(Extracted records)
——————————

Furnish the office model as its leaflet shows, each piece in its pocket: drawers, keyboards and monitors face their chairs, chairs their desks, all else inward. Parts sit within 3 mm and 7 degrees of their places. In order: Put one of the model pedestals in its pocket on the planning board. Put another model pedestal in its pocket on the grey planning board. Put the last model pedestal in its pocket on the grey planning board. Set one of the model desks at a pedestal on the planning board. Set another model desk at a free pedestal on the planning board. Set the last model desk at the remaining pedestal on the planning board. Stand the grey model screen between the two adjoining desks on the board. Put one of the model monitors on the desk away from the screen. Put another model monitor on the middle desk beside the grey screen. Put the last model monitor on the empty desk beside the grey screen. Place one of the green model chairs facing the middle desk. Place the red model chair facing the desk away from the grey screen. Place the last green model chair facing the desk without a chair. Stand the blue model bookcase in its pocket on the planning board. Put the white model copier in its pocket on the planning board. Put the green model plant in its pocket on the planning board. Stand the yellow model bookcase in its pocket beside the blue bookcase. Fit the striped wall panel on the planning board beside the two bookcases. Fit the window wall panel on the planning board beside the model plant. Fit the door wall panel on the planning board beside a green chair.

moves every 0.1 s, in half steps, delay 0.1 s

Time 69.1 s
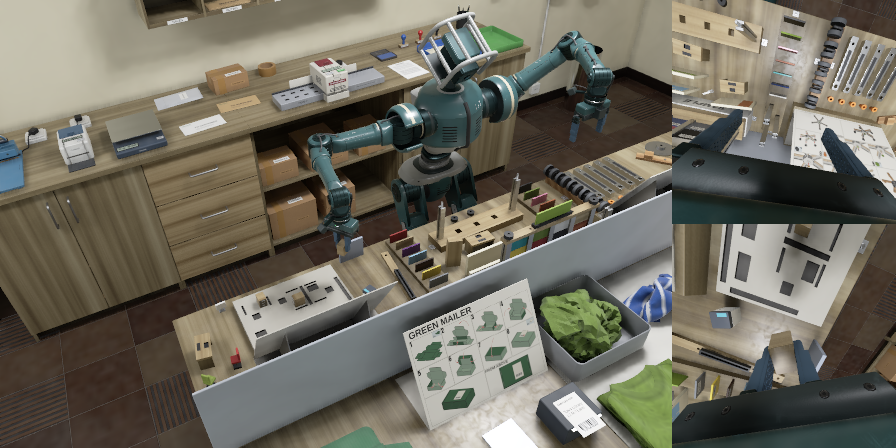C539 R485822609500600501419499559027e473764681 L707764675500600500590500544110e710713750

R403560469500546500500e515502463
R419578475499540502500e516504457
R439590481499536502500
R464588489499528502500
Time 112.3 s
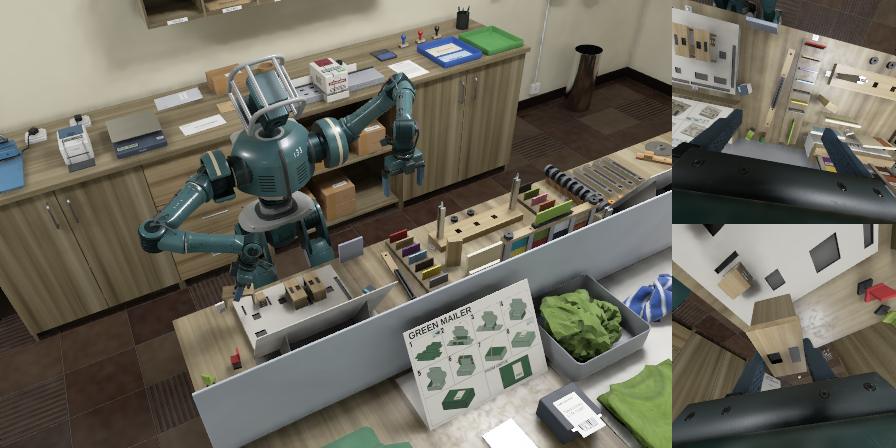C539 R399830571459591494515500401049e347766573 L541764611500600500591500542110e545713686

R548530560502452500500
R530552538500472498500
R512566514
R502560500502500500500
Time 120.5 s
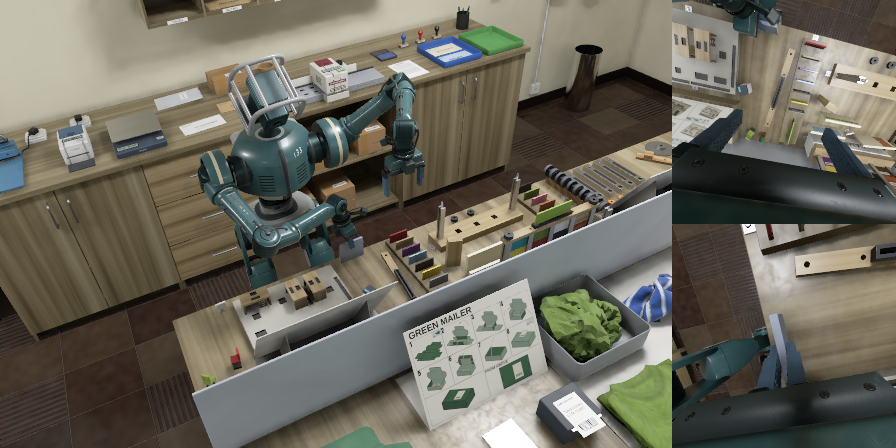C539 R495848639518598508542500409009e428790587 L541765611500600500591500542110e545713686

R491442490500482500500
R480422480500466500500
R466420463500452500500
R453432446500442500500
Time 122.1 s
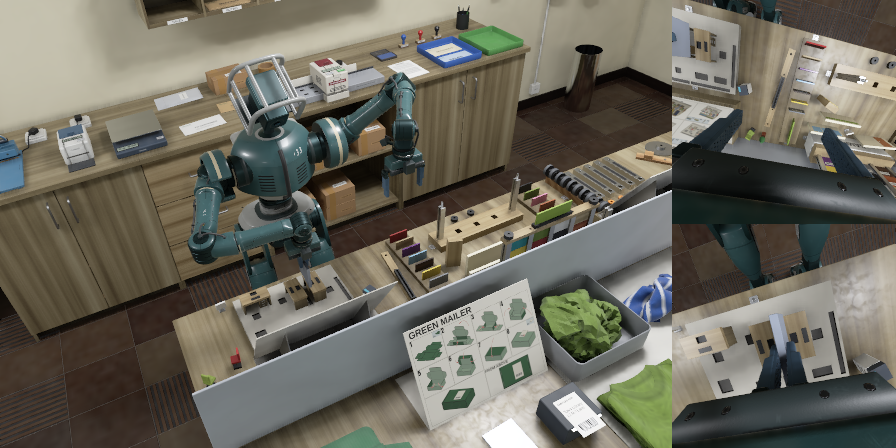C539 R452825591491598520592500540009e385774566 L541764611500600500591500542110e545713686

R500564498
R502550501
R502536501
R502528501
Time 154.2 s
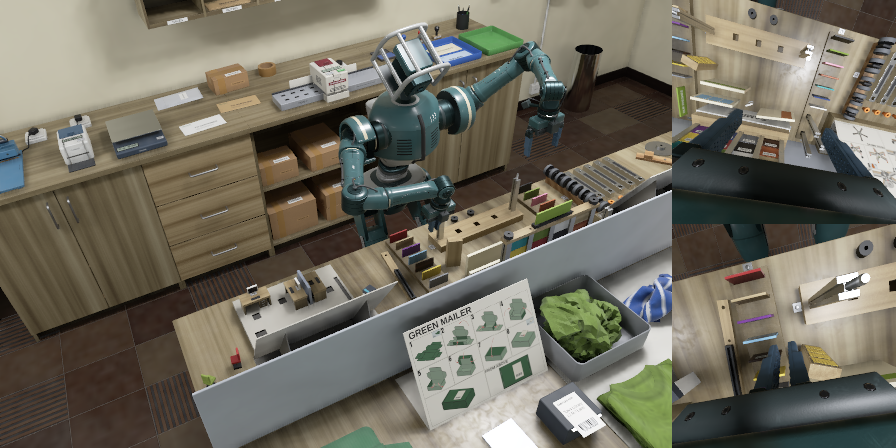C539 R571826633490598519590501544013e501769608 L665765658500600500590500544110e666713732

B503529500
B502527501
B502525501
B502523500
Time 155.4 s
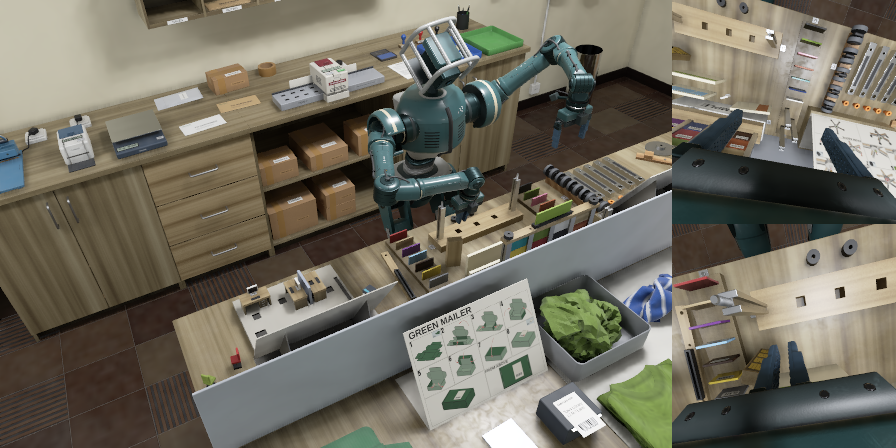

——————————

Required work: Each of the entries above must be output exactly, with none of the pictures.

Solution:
Furnish the office model as its leaflet shows, each piece in its pocket: drawers, keyboards and monitors face their chairs, chairs their desks, all else inward. Parts sit within 3 mm and 7 degrees of their places. In order: Put one of the model pedestals in its pocket on the planning board. Put another model pedestal in its pocket on the grey planning board. Put the last model pedestal in its pocket on the grey planning board. Set one of the model desks at a pedestal on the planning board. Set another model desk at a free pedestal on the planning board. Set the last model desk at the remaining pedestal on the planning board. Stand the grey model screen between the two adjoining desks on the board. Put one of the model monitors on the desk away from the screen. Put another model monitor on the middle desk beside the grey screen. Put the last model monitor on the empty desk beside the grey screen. Place one of the green model chairs facing the middle desk. Place the red model chair facing the desk away from the grey screen. Place the last green model chair facing the desk without a chair. Stand the blue model bookcase in its pocket on the planning board. Put the white model copier in its pocket on the planning board. Put the green model plant in its pocket on the planning board. Stand the yellow model bookcase in its pocket beside the blue bookcase. Fit the striped wall panel on the planning board beside the two bookcases. Fit the window wall panel on the planning board beside the model plant. Fit the door wall panel on the planning board beside a green chair.

moves every 0.1 s, in half steps, delay 0.1 s

Time 69.1 s
C539 R485822609500600501419499559027e473764681 L707764675500600500590500544110e710713750

R403560469500546500500e515502463
R419578475499540502500e516504457
R439590481499536502500
R464588489499528502500
Time 112.3 s
C539 R399830571459591494515500401049e347766573 L541764611500600500591500542110e545713686

R548530560502452500500
R530552538500472498500
R512566514
R502560500502500500500
Time 120.5 s
C539 R495848639518598508542500409009e428790587 L541765611500600500591500542110e545713686

R491442490500482500500
R480422480500466500500
R466420463500452500500
R453432446500442500500
Time 122.1 s
C539 R452825591491598520592500540009e385774566 L541764611500600500591500542110e545713686

R500564498
R502550501
R502536501
R502528501
Time 154.2 s
C539 R571826633490598519590501544013e501769608 L665765658500600500590500544110e666713732

B503529500
B502527501
B502525501
B502523500
Time 155.4 s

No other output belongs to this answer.